Marilyn Wilson of the northern Adirondack Mountains of New York has a seven-year-old German Shepherd Dog, Annie, who was diagnosed with EPI (exocrine pancreatic insufficiency) two years ago. Wilson feeds a home-cooked diet that works well for Annie, though many dogs with EPI do not do well with fiber or grains. Following is Wilson’s description of what she feeds Annie per meal, twice a day:

I start with ½ pound of cooked meat, rotating between chicken, pork, beef, venison, rabbit, turkey, and fish (canned salmon, jack mackerel, and sardines packed in water). I’ve recently begun using chicken and beef heart along with muscle meat. I usually feed one protein for a week, then switch to another, with canned fish fed once a week. I grind the cooked meat in a food processor for easier digestibility because of Annie’s EPI.

I add ¾ cup of starchy carbohydrates, rotating between brown rice, sweet potato, quinoa, spelt, and whole-grain pasta. I overcook the grains for better digestibility. Sweet potatoes are baked and fed with the skins.

I also include 1/8 cup of fresh, raw veggies, herbs, and fruits, such as celery, spinach, parsley, cilantro, carrots, green beans, other dark leafy greens, and berries. These are pureed in a food processor. Occasionally I include nuts (such as walnuts, but never macadamia nuts, which are poisonous to dogs), or canned clams or oysters.

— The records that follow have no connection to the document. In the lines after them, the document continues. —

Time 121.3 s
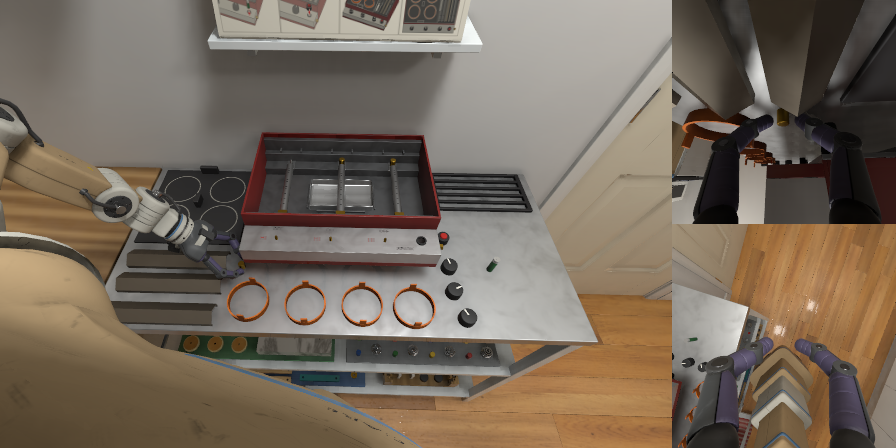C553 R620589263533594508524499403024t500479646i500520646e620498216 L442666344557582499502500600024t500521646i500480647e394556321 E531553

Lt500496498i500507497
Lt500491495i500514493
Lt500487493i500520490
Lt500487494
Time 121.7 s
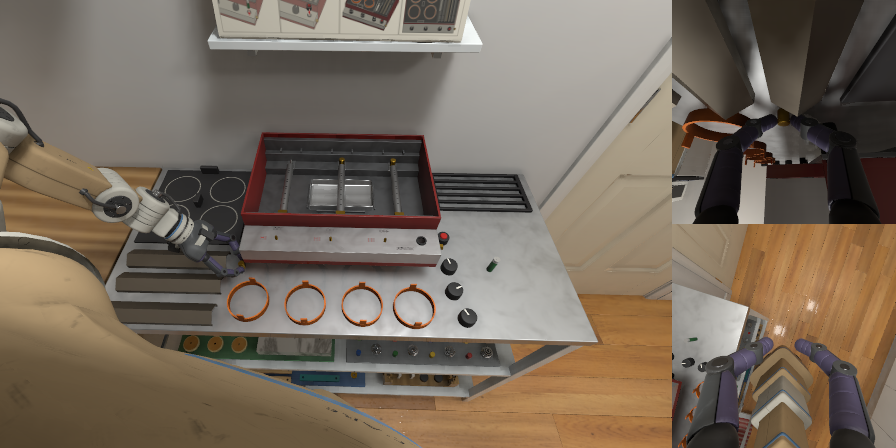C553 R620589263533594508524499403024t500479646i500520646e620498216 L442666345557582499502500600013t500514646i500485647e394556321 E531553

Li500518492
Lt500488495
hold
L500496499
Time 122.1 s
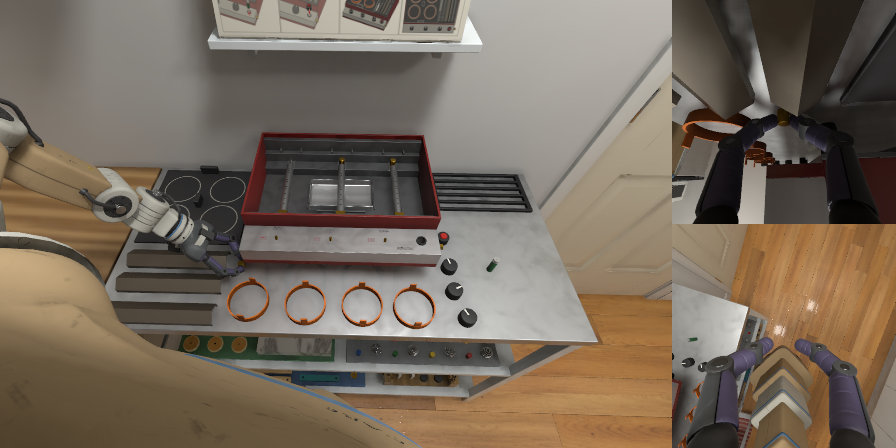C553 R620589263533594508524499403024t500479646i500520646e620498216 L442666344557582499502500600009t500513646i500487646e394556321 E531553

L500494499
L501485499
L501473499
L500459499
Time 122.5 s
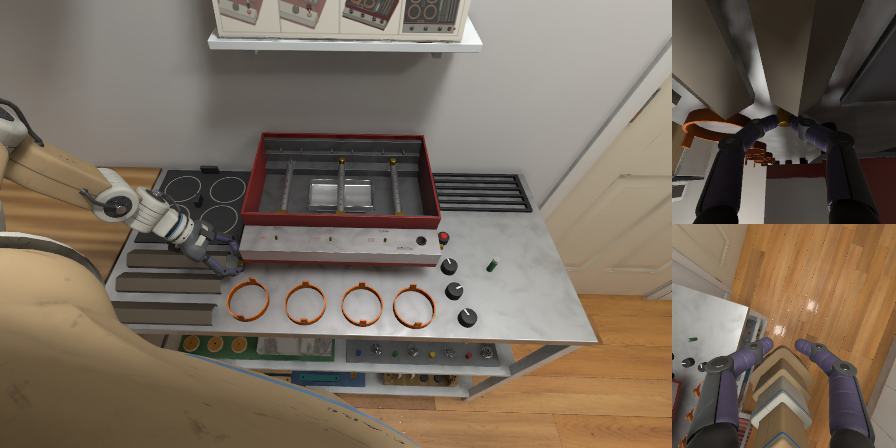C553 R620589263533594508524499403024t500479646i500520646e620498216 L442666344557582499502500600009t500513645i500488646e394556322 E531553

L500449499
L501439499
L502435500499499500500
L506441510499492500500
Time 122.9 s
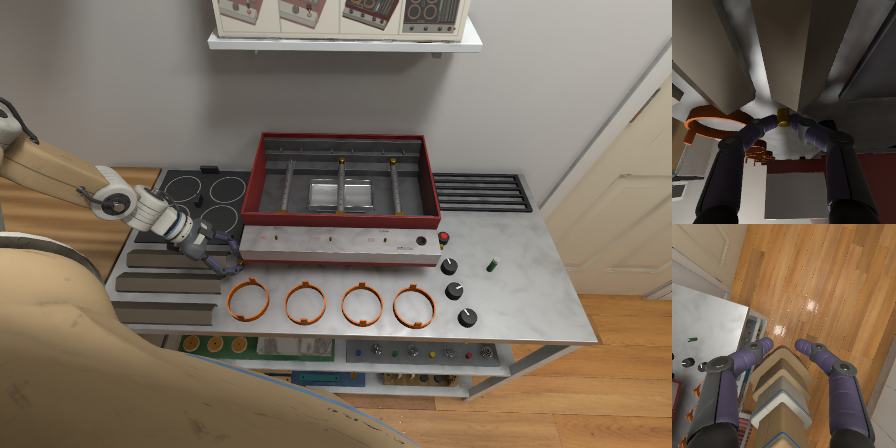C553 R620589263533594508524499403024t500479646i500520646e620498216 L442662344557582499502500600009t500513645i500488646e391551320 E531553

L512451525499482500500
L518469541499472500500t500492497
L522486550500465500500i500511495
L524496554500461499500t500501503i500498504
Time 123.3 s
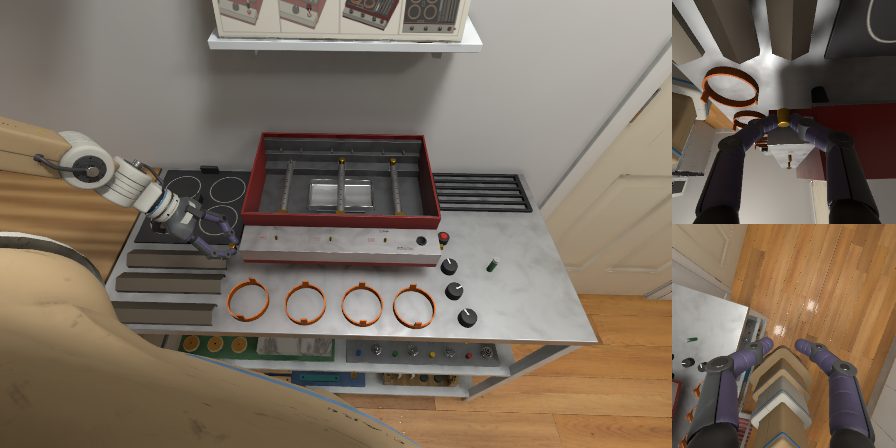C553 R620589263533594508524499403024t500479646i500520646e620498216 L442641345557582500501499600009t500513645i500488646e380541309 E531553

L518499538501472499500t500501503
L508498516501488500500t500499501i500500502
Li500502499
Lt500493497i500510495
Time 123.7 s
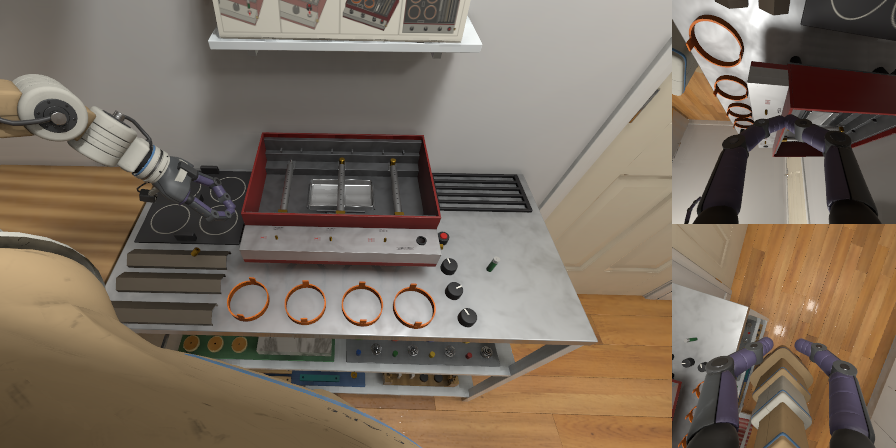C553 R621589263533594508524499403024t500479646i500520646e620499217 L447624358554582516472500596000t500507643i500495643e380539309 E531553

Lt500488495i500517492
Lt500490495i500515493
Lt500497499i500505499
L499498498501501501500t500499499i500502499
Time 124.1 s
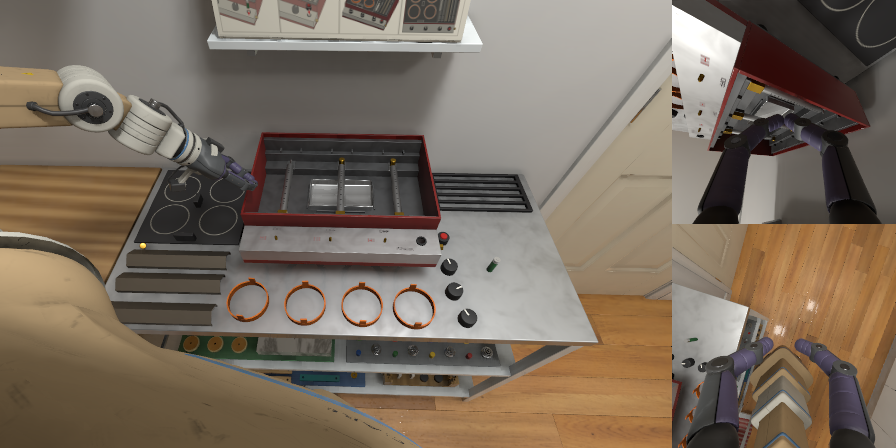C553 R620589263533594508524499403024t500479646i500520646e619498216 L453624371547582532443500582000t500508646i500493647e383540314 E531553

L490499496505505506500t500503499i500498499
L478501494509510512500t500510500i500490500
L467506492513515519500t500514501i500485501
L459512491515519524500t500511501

I add 1 teaspoon of oil, rotating among fish oil, olive oil, safflower oil, and butter, with the emphasis on fish oil.
I feed about half a pound of raw, organic liver a week, spread out over multiple meals, as too much at one time leads to loose stools. Annie doesn’t do well with eggs or cottage cheese, so I leave those out of her diet, but I often add some plain, low-fat yogurt to meals. I also give her appropriate human leftovers. Each meal is mixed with a cup of warm, filtered water, along with Annie’s prescription digestive enzymes.

I use bone meal for calcium, and give a human multi-vitamin and mineral supplement. I also give cod liver oil that provides 130 IU vitamin D twice a day during the winter when there is little sunshine.

Once a day, I add 1 tsp psyllium for fiber, human probiotics, and a sublingual (under her tongue) vitamin B12, as dogs with EPI have trouble absorbing this vitamin from their intestines. Annie was dealing with SIBO (small intestinal bacterial overgrowth, which is common in dogs with EPI) for a long time, and using these supplements helped her to recover.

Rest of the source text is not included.